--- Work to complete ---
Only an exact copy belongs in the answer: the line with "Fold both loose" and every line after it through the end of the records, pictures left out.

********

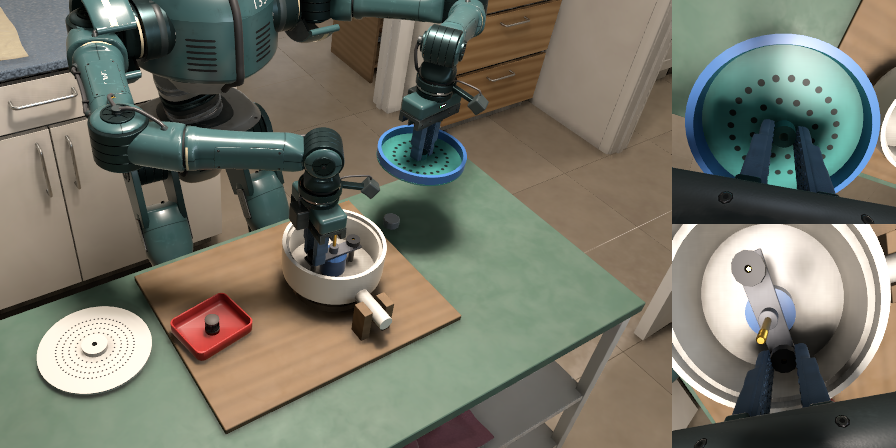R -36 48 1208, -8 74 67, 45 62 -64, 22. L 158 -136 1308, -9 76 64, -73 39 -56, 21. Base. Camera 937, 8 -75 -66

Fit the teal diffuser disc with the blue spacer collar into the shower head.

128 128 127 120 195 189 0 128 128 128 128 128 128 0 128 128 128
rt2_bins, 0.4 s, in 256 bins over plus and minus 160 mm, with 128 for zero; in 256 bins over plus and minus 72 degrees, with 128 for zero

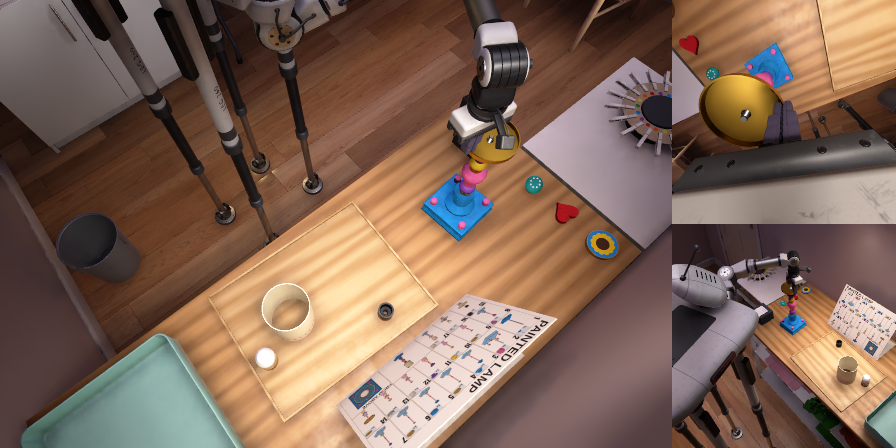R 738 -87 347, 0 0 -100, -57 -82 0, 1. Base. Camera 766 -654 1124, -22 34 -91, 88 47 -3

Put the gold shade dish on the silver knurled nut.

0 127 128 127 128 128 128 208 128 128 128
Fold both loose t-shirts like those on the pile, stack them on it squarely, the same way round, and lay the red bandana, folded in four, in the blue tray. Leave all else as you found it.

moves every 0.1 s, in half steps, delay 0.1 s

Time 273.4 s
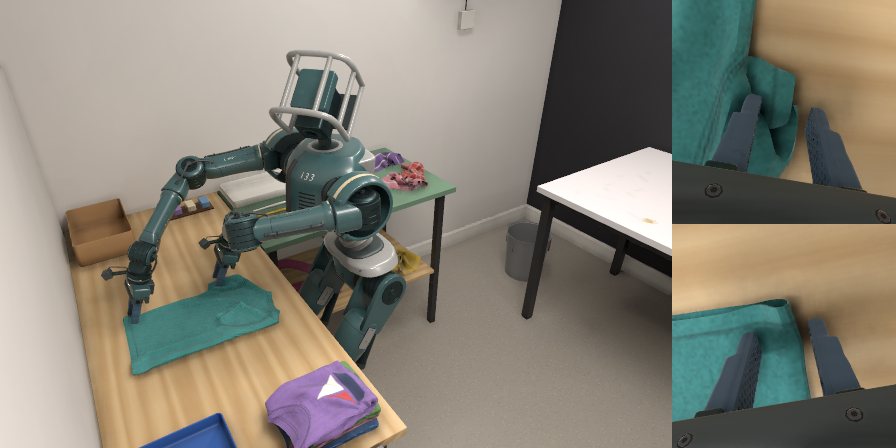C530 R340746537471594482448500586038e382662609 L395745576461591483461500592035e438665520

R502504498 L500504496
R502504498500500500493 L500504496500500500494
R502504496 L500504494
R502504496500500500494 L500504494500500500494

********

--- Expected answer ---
Fold both loose t-shirts like those on the pile, stack them on it squarely, the same way round, and lay the red bandana, folded in four, in the blue tray. Leave all else as you found it.

moves every 0.1 s, in half steps, delay 0.1 s

Time 273.4 s
C530 R340746537471594482448500586038e382662609 L395745576461591483461500592035e438665520

R502504498 L500504496
R502504498500500500493 L500504496500500500494
R502504496 L500504494
R502504496500500500494 L500504494500500500494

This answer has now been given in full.